“What to watch recommendation” and our Film2vec model
To deliver the best content to the right users we utilize asset metadata - movie or series features like genre, length, stars, etc. - but that has some limitations to it. The set of possible tags for assets is always finite, and adding extra data manually costs time and money.
To improve things further, we use viewing behavior to generate some more features for the assets - at virtually no extra cost. In fact, we created an algorithm that converts assets to vectors based solely on views, which gives us a new set of features to better describe them.
Our algorithm is based on the generic node2vec model that converts nodes in a graph into vectors. The idea is that nodes that are close to each other in the graph should be close to each other in the vector space. In many cases, the shortest path between two nodes could be a good definition of the closeness between them. In cases when the graph is so dense that almost every pair of nodes has an edge, one can use weights for edges - the higher the edge weight, the closer the nodes are.
One of the famous implementations of the node2vec models is the word2vec model presented by Tomáš Mikolov and associated researchers in 2013. The word2vec algorithm uses a neural network model to learn word associations from a large corpus of text, and represents each distinct word with a particular vector. The closeness of two words is given by the number of occurrences of the pair in the same context (within n words apart in the same text).
Most neural network models require structured data (e.g. matrices) for training , and graphs do not provide that. One way to overcome this - also, the one we decided to take - is to generate data points using random walk on the graph.

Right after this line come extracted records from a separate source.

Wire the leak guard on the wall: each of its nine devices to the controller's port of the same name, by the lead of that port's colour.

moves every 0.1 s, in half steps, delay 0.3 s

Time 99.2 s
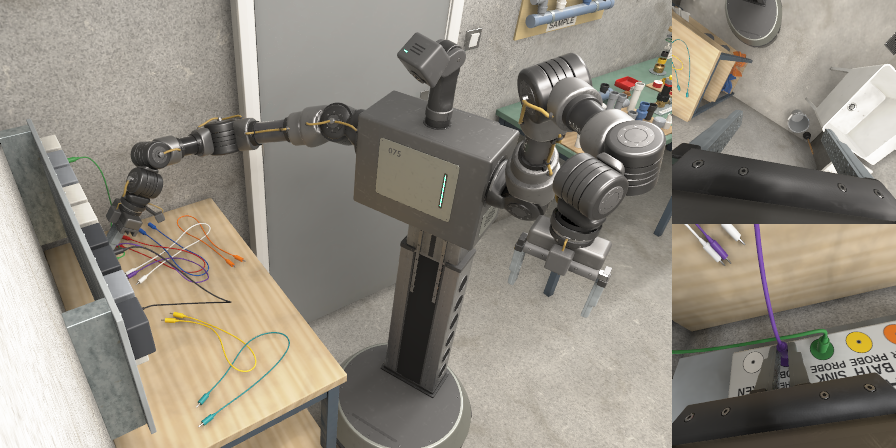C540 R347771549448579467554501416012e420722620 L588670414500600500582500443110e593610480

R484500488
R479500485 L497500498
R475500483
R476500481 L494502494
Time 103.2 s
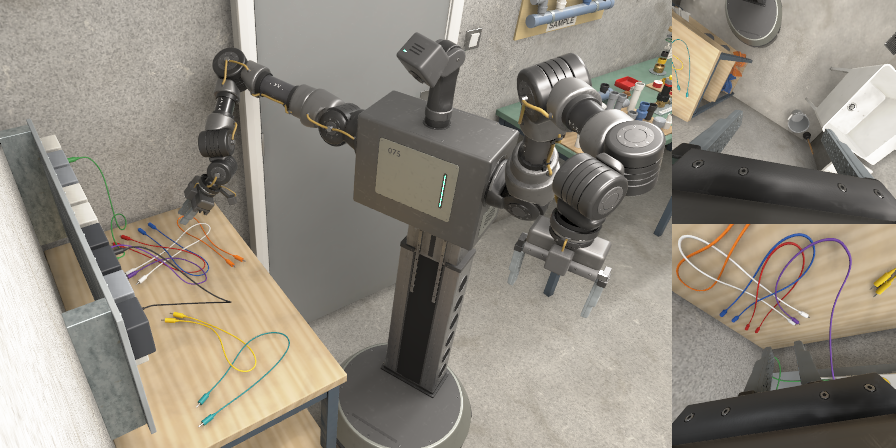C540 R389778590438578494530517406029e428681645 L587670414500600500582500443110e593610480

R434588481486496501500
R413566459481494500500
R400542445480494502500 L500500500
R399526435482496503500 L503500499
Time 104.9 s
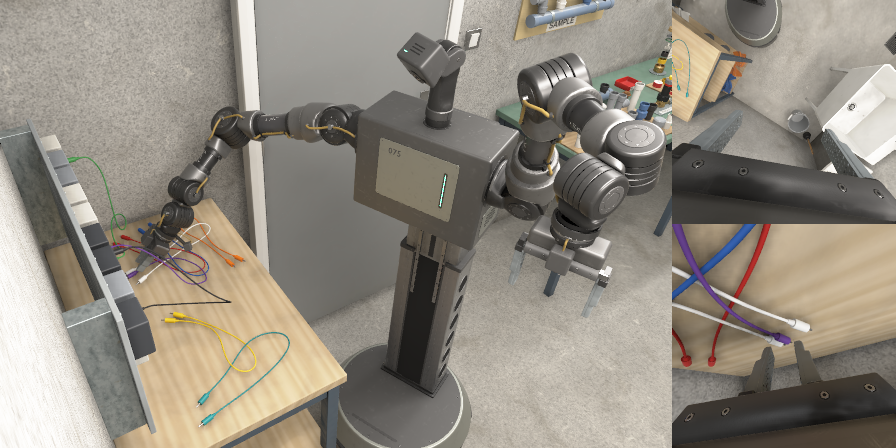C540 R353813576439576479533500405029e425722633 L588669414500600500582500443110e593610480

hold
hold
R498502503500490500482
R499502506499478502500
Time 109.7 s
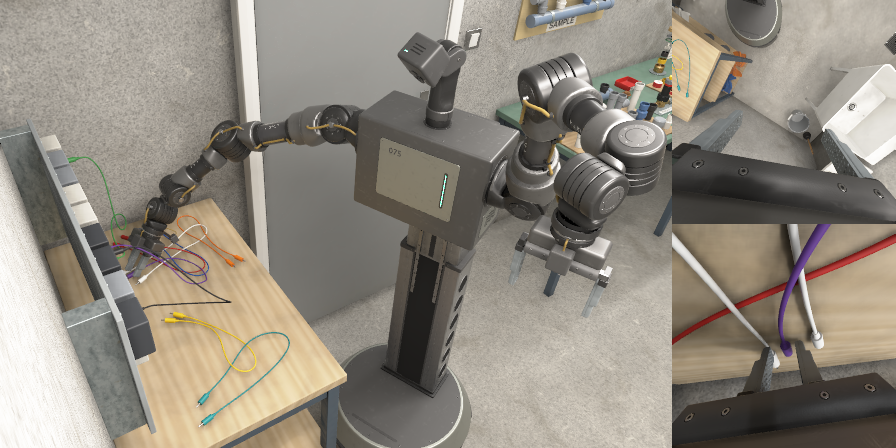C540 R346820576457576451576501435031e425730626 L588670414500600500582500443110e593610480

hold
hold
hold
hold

One can start at a random node and, from there, sample an edge to get to an adjacent node. If the graph has weighted edges, the weights can be used to calculate transition probabilities.
That way, you generate a pair of origin and target nodes. To be able to train the model, you also need to generate some negative samples - randomly-selected nodes other than the two that have already been selected. You can then mix the target node with the negative samples. Note that this step is completely optional; sometimes we talk about neural networks in the context of artificial intelligence, but this network cannot even figure out that the target node is always the first one :).
The model input is the index of the origin node and indices of the target node together with the negative samples. The ground truth for output is an array with zeros on positions of the negative samples and one on position of the target node.
The inputs and outputs are fed into a neural network with just three layers. First is an embedding layer that is shared between the origin node and the other nodes. It’s literally just a matrix of weights from which the model takes the corresponding row (vector) for a given asset. The next layer calculates dot product between the origin node and all other nodes. The resulting array is fed to a softmax layer that produces numbers between 0 and 1 that are compared with the ground truth. The error is propagated back to the weights in the embedding matrix.
In our case, we don’t search for vectors representing words, we search for vectors representing each of the movies and series in our library. Another difference in our case is that our graph is bipartite. That means that we have two types of nodes - assets and users - with the edges between them representing the user watching the asset. That leads to two possible solutions for how to generate training data for the model.
The first one is to use the bipartite graph as it stands with a two step random walk. We start at a random asset and do a step to a random user that watched the asset. Then we do the second step to another asset that the user also watched (excluding the original asset). This leads to a straightforward generalization of the original idea. But the graph size is proportional to the product of number of users and number of assets which is too big for us to work with.
Another solution is to use a weighted graph with assets only. The edge weights are equal to the number of users that watched both of the assets. Then we can get back to the one-step random walk using probabilities proportional to the edge weights. The graph size is “only” quadratic in number of assets, which is much easier to work with. Both methods lead to very similar results, so we picked the one that fit into memory.
Using this method, we generate one data point. Obviously, we need much more. So we generate dozens or hundreds of data points that we use for multiple training epochs to maximize the utilization of the generated data. Then we can generate another dataset for the next season (that’s what we call epochs on the same training set), and repeat the process. After a few seasons, the embedding matrix contains vectors that represent the assets.
The vectors themselves cannot be used for any content recommendation, and require some model on top of them to be any useful. As we mentioned above, the vectors can be used as a set of extra features that can enhance assets in any existing recommendation engine. Apart from that, we came up with a few other applications:
- Calculate vectors for all users by aggregating vectors of assets that they watched — the users’ vectors in this case represent their taste or preferences. Then we can recommend assets to users based on dot products between their vectors and the vectors of the assets. Note that the vectors don’t tell much about the quality or popularity of the asset, so this should be done only with a pre-selected set of assets.
- We can use it to assign metadata to assets or find issues with existing metadata. For example, if an asset has neighbors (in terms of dot product between their respective vectors) that are all historical romances, it is expected that the asset itself is also a historical romance.
- Make clusters of similar assets that work both for content recommendations and further analyses — it greatly helps us understand the types of content we have on our platform.
We started this as a small and fun project just to see whether something like this was even possible. It turned out to be a great model, and whenever you enter the Showmax app you’ll see content that has been ordered by it. We’re still exploring other ways that it can help us with our daily tasks.